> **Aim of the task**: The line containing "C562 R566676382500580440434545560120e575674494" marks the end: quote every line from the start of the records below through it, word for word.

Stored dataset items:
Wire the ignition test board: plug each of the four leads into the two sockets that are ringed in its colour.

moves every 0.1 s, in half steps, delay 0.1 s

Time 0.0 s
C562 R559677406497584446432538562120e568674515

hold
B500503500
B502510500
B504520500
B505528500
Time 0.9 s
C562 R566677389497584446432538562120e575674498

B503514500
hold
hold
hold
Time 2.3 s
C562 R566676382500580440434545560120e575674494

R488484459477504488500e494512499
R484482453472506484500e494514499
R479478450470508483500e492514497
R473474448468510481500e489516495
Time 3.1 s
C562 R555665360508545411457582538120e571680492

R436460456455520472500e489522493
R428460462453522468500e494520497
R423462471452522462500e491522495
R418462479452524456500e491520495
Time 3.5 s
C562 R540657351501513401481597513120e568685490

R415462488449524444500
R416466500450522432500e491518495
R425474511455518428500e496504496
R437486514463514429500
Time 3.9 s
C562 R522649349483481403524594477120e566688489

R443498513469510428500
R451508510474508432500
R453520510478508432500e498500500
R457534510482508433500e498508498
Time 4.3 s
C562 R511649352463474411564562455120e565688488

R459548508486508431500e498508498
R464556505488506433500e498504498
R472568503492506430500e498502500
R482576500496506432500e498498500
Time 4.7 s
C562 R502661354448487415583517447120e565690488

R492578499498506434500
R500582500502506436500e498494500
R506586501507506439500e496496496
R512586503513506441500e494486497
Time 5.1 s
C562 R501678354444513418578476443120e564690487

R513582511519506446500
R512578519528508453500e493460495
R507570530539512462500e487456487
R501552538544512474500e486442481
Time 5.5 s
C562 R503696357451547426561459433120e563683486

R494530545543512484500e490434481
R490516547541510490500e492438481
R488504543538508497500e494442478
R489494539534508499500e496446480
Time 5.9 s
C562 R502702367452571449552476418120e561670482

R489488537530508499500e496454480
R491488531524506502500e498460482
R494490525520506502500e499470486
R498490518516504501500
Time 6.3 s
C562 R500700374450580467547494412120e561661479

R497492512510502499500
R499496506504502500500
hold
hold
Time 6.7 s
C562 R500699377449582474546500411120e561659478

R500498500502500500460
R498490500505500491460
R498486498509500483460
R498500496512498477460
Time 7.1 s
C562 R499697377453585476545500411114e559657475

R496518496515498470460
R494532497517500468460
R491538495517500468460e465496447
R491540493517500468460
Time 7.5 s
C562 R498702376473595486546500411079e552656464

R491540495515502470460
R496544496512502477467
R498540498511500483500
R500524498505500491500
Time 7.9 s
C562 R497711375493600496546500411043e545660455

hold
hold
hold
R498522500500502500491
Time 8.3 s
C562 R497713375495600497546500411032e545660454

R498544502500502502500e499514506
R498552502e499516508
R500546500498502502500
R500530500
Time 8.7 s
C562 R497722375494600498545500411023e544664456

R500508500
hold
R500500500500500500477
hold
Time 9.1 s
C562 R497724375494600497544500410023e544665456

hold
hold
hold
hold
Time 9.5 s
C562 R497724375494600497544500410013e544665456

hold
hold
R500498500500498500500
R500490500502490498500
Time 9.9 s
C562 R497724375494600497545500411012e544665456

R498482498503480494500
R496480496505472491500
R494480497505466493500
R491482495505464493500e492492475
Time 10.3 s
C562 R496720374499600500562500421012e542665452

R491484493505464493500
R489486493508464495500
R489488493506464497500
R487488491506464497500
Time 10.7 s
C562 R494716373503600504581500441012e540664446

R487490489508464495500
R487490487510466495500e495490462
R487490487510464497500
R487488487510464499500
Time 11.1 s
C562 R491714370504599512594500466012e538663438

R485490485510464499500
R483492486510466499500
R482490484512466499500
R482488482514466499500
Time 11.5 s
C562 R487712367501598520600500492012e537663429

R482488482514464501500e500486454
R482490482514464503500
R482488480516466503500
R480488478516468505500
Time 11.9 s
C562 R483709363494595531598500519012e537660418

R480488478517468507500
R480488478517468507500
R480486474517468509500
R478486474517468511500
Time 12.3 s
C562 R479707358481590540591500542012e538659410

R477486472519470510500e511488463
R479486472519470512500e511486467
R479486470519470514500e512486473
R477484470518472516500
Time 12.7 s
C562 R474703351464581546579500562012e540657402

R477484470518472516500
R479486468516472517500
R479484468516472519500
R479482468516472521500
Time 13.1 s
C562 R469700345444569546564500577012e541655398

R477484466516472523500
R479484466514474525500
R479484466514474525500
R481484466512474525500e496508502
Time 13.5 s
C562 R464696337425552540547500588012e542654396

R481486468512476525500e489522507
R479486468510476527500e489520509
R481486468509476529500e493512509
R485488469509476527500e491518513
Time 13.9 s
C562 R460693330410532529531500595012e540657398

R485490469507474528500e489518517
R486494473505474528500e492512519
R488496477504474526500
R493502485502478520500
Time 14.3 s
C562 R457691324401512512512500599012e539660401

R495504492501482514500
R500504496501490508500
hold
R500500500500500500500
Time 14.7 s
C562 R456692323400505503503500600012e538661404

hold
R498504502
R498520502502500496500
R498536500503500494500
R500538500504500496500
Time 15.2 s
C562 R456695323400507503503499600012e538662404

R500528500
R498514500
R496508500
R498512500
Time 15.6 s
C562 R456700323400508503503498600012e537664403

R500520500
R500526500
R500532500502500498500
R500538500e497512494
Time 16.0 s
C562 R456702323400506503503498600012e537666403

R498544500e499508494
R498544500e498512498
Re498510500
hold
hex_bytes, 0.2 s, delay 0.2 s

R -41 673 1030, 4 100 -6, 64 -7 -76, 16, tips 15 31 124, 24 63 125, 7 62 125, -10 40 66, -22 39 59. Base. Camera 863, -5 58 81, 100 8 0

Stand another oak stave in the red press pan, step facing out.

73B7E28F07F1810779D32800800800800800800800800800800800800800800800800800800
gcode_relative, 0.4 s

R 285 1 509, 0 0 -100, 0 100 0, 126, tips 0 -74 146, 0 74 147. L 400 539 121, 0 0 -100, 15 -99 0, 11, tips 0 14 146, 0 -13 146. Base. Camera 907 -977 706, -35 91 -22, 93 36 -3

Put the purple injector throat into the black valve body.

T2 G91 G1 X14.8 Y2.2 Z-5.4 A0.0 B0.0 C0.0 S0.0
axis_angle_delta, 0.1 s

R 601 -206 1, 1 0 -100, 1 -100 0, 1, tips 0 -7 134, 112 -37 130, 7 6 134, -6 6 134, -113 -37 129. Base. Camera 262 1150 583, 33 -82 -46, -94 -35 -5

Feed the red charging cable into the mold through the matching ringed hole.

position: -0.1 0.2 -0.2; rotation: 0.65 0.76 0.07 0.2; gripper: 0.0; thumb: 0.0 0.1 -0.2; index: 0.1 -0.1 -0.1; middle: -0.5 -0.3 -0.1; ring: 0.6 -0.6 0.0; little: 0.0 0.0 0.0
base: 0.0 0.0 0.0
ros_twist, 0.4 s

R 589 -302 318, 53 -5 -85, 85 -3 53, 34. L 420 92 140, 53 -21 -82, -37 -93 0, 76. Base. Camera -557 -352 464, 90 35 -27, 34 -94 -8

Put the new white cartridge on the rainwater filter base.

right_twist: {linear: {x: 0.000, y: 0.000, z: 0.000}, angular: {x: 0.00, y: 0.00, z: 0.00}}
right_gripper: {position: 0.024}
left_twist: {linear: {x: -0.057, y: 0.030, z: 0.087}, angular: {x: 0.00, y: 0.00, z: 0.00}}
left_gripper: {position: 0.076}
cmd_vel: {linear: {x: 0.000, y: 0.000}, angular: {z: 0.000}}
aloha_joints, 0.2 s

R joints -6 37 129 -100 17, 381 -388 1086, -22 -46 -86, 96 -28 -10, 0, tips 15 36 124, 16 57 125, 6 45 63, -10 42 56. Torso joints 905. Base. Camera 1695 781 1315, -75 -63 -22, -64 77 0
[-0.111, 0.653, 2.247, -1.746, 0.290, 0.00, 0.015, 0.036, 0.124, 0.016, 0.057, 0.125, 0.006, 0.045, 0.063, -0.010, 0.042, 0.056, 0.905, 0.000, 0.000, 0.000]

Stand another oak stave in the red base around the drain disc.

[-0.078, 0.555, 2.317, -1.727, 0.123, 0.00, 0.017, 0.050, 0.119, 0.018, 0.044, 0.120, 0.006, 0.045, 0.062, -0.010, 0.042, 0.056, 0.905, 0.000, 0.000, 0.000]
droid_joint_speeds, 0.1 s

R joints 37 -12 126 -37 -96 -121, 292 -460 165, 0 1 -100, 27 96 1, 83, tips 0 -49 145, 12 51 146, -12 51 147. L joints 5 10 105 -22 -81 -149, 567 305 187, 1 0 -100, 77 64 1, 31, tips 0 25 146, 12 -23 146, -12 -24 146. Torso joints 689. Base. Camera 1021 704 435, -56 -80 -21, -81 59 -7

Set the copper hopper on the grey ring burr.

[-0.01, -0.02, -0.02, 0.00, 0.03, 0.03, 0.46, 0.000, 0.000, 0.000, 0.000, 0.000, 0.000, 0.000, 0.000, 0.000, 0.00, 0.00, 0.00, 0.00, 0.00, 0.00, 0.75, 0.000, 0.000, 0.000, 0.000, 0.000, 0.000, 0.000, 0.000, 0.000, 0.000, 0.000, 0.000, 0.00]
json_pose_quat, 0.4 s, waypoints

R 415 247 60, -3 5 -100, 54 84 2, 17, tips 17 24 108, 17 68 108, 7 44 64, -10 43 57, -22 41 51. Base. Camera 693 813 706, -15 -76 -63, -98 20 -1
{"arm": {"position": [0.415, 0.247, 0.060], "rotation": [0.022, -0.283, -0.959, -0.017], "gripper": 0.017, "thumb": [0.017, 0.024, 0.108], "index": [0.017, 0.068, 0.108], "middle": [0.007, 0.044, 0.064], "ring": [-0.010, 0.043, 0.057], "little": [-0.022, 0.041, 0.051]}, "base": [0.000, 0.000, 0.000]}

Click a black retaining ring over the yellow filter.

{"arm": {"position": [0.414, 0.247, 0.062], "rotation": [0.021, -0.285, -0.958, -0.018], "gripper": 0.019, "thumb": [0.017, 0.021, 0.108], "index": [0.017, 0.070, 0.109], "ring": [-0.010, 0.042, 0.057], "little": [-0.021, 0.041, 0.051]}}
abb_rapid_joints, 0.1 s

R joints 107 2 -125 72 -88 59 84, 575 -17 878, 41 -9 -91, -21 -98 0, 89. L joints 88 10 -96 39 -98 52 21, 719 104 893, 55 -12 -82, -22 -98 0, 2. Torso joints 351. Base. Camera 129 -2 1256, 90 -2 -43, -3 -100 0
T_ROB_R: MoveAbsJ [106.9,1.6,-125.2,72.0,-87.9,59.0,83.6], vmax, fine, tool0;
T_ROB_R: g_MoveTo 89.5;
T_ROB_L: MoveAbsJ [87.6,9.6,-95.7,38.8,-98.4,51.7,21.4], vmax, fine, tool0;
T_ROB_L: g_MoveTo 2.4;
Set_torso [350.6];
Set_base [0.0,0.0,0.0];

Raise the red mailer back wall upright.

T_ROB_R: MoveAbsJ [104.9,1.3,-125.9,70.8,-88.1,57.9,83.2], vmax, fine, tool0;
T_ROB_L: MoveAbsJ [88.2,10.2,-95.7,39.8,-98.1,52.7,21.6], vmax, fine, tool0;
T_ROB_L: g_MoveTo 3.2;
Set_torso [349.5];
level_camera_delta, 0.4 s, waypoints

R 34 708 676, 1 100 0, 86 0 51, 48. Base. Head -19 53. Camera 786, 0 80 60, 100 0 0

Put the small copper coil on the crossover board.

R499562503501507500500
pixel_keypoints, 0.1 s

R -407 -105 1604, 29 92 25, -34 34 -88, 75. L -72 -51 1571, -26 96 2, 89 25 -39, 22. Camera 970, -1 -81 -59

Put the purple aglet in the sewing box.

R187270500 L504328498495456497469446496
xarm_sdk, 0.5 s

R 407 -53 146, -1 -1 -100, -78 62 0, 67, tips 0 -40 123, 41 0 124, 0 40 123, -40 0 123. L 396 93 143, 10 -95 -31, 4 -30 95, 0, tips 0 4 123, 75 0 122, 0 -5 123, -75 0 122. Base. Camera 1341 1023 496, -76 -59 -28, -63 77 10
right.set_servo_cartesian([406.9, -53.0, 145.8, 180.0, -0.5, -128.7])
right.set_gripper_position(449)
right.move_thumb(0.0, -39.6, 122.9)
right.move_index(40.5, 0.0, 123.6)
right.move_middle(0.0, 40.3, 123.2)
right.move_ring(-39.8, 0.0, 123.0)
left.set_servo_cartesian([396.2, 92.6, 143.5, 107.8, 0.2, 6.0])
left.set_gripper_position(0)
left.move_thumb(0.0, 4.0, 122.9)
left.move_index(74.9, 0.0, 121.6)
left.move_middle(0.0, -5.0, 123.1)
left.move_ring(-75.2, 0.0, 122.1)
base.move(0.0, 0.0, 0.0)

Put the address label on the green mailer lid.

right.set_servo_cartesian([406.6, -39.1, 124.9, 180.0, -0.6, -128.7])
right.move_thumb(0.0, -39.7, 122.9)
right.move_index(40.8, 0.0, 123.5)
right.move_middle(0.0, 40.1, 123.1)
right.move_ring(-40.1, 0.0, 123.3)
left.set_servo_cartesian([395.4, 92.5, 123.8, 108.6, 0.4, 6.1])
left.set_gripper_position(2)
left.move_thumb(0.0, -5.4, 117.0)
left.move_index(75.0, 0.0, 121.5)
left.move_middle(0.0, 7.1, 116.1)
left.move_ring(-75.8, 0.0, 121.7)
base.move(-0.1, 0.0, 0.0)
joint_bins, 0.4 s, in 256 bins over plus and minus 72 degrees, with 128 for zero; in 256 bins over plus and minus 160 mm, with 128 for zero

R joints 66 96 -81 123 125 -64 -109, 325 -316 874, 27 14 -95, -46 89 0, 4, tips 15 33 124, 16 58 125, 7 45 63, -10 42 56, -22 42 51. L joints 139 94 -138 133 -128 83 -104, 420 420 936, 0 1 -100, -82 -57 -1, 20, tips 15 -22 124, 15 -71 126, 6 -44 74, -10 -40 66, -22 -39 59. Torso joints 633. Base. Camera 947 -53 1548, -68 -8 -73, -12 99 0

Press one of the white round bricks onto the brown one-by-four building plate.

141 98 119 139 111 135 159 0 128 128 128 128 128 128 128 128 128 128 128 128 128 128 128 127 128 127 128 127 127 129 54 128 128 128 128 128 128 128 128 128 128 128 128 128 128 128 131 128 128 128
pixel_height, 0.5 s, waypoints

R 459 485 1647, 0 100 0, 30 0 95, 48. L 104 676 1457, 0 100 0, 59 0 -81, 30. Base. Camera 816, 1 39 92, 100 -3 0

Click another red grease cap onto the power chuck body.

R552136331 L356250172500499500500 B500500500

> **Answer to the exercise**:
Wire the ignition test board: plug each of the four leads into the two sockets that are ringed in its colour.

moves every 0.1 s, in half steps, delay 0.1 s

Time 0.0 s
C562 R559677406497584446432538562120e568674515

hold
B500503500
B502510500
B504520500
B505528500
Time 0.9 s
C562 R566677389497584446432538562120e575674498

B503514500
hold
hold
hold
Time 2.3 s
C562 R566676382500580440434545560120e575674494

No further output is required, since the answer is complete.